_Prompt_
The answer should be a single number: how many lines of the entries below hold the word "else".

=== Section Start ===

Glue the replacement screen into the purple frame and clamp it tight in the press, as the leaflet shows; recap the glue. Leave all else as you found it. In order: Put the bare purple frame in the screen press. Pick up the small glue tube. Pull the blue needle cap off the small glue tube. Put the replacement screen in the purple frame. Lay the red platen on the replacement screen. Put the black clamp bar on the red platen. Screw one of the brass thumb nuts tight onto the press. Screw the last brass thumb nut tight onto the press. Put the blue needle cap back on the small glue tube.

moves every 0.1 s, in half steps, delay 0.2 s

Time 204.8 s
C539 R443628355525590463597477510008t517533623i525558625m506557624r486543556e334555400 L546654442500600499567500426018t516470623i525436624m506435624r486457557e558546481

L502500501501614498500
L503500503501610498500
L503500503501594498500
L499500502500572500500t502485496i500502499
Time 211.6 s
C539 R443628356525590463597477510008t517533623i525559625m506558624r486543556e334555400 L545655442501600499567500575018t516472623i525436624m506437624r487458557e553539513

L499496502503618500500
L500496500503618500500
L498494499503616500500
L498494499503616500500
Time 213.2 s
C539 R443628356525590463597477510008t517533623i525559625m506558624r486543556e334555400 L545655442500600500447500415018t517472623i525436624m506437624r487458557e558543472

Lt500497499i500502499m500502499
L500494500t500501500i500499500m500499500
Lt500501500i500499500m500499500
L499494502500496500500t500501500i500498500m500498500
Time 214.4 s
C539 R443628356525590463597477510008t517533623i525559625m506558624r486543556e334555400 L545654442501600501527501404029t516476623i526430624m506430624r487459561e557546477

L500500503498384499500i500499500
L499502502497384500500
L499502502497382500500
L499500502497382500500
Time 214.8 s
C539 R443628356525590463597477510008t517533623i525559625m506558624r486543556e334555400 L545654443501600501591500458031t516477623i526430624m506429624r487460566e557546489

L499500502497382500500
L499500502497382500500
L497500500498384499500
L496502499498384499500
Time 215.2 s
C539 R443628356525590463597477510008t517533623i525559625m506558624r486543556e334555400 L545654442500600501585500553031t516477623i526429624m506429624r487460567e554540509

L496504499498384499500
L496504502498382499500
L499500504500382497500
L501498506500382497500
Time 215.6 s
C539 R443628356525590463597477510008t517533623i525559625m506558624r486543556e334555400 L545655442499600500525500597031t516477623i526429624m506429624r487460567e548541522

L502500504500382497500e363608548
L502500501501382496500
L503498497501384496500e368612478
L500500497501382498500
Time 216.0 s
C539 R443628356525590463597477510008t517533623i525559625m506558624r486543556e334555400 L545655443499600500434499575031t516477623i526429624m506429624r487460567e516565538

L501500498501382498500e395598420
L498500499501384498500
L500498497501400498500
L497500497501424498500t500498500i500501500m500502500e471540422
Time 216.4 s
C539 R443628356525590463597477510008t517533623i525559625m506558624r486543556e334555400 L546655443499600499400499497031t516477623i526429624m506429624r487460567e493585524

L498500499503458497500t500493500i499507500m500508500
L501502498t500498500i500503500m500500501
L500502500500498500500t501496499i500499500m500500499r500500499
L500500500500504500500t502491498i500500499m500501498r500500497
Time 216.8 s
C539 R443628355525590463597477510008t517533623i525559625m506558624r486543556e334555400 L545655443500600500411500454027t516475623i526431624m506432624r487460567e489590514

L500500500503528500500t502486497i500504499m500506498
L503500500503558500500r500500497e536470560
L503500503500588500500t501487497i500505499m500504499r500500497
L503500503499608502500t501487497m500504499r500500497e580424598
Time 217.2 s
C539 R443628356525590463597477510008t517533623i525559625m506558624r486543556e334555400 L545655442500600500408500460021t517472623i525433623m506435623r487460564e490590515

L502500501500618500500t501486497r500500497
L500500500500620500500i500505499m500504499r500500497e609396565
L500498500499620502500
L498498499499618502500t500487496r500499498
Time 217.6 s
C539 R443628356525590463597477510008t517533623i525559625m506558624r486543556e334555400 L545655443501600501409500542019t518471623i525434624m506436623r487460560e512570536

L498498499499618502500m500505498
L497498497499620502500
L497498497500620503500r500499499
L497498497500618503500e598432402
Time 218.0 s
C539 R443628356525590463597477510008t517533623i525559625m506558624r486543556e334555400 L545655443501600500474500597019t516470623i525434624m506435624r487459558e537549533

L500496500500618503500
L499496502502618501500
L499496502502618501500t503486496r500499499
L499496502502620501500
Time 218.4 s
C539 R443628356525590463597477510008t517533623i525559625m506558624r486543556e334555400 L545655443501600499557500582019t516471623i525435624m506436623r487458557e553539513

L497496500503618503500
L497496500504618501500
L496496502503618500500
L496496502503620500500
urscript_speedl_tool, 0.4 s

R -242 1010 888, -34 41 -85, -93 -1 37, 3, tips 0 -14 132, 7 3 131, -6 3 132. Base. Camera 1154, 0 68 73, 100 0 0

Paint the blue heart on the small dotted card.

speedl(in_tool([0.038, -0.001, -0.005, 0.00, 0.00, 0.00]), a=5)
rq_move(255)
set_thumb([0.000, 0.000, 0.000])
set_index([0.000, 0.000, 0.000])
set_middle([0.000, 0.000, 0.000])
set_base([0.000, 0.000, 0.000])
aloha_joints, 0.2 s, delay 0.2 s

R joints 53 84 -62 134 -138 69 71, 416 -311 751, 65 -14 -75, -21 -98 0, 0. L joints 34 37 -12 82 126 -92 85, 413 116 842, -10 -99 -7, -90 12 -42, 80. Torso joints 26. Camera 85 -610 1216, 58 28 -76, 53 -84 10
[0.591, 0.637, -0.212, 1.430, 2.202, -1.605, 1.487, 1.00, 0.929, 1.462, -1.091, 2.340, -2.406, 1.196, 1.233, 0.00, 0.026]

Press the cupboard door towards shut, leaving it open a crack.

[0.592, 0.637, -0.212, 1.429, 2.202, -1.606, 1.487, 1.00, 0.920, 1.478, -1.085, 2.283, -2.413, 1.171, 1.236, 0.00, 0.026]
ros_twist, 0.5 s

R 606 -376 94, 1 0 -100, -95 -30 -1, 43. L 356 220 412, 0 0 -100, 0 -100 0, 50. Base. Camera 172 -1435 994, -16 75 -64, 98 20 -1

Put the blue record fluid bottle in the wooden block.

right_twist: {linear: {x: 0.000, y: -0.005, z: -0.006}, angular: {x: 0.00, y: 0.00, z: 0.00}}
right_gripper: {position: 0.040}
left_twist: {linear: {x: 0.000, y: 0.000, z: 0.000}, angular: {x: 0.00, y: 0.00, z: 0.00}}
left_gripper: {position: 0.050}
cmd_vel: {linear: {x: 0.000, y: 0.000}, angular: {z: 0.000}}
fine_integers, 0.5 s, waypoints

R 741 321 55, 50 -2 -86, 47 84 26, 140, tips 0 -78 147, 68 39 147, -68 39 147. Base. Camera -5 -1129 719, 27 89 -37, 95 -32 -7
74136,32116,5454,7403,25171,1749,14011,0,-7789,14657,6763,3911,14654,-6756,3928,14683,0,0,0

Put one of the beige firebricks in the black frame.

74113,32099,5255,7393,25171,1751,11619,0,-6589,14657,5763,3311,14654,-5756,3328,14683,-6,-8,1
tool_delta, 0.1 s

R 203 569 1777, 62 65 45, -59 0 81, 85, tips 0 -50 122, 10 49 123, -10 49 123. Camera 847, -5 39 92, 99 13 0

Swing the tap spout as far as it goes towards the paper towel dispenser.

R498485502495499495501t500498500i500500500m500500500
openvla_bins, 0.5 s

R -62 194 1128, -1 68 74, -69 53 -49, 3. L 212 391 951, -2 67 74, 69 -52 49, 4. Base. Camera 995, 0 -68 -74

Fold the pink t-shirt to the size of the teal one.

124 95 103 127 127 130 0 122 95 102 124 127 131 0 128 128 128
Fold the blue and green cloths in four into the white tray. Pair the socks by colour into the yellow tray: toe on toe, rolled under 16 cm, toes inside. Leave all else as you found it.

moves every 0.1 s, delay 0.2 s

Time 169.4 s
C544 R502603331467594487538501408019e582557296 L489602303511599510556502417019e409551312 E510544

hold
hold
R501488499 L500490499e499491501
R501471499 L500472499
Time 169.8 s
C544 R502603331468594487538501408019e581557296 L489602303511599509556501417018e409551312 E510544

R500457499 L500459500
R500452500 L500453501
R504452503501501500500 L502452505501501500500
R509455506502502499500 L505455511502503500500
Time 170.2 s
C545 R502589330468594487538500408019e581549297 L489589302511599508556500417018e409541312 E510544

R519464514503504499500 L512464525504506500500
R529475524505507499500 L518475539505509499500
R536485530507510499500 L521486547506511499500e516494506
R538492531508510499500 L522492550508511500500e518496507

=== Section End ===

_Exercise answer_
2